Isolation valves are required to block the media from another section of the piping system, usually immediately downstream from the valve. One might expect that the quality of the isolation should be perfect, i.e. when the valve is fully closed, there will be no flow past the closed valve. One might also expect to experience no leakage of the contained media out of the stem, body or bonnet joints; and one may expect this quality of closure to be repeatable.

Incredibly, this requirement is seldom met. Often the end-user or buyer has actually requested a valve that leaks significantly because the standards that industry has used for years have not been explained or understood. Oftentimes these standards work well for general purpose and/or fit-for-purpose valves but do not always take into account the extreme, rigorous, and sometimes dangerous properties that certain severe service applications employ today.

Leakage Standards

To properly understand allowable valve leakage rates, you must understand the varying standards used to describe leakage in isolation valves. Each of these standards uses an array of pressure tests that all have different allowances for pressure, media, and test duration. This article will review the most cited standards in North America – MSS Standard SP-61, API Standard 598, and ISO 5208. It will also highlight the shortfalls in using these standards for severe service applications where the pressures, media, and cycle times would need a have their own, much higher standard to ensure safety and efficiency of operations.

Over the years, the industry has demanded better tools to help improve and control their investments and the valve industry has seen engineering and architectural firms use increasingly detailed specifications that attempt to remove ambiguity. The valve industry in turn has responded with better compliance through design, materials, and quality control. Many Severe Service Valve manufacturers have created their own specifications for testing that hold their valves to a higher standard though most of these are not recognized on a global scale.

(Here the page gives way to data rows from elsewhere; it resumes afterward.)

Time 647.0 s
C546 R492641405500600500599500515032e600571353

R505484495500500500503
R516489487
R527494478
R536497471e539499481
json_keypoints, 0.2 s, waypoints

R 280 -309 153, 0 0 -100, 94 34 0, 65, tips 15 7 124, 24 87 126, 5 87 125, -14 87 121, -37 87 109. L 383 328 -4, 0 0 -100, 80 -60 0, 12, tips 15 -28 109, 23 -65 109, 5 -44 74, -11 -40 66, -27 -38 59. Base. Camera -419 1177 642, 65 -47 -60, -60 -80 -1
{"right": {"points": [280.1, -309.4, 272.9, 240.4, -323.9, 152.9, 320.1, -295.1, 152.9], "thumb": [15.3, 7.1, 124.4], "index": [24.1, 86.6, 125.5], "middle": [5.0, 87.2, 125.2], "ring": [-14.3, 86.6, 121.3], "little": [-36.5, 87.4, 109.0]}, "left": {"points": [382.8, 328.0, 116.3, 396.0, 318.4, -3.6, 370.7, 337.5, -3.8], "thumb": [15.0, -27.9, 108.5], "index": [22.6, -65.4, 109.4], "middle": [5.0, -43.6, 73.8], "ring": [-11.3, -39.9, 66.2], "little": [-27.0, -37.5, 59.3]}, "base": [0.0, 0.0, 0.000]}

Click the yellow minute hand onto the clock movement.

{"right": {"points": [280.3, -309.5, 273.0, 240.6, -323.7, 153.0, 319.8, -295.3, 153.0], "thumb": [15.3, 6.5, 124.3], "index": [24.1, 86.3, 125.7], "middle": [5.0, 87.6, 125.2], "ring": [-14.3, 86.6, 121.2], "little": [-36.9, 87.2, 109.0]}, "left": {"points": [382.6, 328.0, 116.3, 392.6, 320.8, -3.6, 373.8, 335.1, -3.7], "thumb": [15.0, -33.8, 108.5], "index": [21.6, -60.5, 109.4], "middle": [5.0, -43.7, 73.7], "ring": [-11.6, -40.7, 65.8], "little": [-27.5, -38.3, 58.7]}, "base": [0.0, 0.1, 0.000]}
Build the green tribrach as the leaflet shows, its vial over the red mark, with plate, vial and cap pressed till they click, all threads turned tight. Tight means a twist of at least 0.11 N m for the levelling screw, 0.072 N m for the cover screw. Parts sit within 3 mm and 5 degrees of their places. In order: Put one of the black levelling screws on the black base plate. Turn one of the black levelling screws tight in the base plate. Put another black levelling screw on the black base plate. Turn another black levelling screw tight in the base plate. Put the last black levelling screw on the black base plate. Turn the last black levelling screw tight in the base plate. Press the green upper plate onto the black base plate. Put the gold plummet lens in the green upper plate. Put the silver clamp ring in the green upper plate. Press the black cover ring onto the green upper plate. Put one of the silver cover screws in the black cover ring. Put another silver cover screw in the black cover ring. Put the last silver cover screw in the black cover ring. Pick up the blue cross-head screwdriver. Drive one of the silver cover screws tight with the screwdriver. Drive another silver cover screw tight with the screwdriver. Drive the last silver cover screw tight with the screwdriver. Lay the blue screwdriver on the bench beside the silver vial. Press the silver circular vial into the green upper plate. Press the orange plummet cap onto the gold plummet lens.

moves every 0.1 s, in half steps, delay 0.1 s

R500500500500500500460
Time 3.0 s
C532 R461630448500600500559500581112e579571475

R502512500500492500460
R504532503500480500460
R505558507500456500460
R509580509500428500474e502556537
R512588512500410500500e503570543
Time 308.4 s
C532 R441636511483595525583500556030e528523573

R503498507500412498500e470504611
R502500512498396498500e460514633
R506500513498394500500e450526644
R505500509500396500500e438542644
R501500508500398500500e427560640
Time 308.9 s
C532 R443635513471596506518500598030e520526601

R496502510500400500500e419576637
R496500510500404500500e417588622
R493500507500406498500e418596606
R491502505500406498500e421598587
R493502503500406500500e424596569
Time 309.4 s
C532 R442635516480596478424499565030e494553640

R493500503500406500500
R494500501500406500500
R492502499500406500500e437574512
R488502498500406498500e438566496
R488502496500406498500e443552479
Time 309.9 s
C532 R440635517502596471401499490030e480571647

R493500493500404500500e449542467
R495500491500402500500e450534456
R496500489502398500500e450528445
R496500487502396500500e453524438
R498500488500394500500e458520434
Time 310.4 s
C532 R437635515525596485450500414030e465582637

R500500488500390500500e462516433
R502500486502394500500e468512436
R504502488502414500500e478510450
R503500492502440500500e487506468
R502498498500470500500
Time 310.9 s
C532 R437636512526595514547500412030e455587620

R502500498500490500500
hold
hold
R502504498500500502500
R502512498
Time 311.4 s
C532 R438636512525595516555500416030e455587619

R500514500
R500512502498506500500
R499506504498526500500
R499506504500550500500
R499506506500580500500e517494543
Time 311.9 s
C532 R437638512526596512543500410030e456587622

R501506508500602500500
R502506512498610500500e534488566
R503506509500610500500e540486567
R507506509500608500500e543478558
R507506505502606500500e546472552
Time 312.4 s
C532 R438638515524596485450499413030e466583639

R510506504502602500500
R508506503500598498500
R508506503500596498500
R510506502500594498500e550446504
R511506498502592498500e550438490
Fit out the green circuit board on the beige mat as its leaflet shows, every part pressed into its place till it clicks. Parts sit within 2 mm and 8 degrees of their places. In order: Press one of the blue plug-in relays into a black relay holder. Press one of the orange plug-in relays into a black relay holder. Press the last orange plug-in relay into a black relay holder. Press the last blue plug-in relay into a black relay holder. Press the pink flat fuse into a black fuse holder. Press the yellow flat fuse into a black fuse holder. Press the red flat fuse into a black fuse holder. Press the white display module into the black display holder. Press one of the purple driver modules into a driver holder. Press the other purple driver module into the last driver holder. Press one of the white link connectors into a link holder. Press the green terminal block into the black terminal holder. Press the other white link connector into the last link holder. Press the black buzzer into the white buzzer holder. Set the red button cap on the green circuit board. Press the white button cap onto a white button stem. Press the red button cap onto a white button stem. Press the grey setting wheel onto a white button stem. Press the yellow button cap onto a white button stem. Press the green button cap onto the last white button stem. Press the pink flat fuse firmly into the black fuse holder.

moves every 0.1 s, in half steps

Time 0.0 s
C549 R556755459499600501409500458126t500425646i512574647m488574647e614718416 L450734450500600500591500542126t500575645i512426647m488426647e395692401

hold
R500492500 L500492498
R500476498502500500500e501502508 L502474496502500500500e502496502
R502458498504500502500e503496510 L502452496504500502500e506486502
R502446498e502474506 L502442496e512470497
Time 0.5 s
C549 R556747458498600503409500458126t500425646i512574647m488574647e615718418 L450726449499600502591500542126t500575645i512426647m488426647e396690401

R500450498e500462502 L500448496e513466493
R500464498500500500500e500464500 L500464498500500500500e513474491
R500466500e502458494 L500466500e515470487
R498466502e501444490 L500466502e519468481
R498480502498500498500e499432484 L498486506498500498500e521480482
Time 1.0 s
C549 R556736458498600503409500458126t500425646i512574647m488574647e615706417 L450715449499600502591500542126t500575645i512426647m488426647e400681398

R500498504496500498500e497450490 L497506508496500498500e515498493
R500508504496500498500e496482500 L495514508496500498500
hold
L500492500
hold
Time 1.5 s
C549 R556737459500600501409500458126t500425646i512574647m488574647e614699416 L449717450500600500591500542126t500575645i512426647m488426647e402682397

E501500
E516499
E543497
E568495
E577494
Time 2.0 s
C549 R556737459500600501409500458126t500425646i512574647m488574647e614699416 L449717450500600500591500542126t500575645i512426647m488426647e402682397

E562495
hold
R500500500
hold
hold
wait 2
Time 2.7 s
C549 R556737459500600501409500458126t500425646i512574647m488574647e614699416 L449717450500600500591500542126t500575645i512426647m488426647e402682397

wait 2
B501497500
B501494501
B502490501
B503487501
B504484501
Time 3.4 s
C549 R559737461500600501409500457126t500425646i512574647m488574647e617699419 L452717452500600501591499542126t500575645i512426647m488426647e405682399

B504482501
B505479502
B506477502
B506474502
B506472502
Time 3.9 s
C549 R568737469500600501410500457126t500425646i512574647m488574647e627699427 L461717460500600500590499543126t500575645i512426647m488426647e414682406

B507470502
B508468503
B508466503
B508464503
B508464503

One must be careful, however, to substantiate and quantify claims and expressions that appear to be clear. Class VI, Tight Shut-Off, Bubble-Tight, and Zero Leakage all evoke positive isolation abilities in performance, however, without more details, many valve users may be disappointed if they rely on valves sold with these buzzwords. These “designations” don’t have defined objective metrics to delineate them and are often used as marketing terms.

Valve leakage may be viewed from four discrete sources: 1) Seat Seal, 2) Stem Seal, 3) Body Seal, and 4) Pipe Connection, in order of potential of leakage or fugitive emissions. Each of these areas will have different criteria for their design, execution, and testing.

Test standards have been established to provide uniformity, however there is no uniformity between the different standards and therefore decisions must be made by the manufacturers as to which one(s) are adopted for use. The end-user or specifying engineer must also decide which tests he wants as the guardian of his concerns.

Once the standard or standards are chosen, the minimum test requirements must be considered for the intended application. In addition, the verification of the standard by the manufacturer of each new valve and the continuing conformance while in service must be addressed.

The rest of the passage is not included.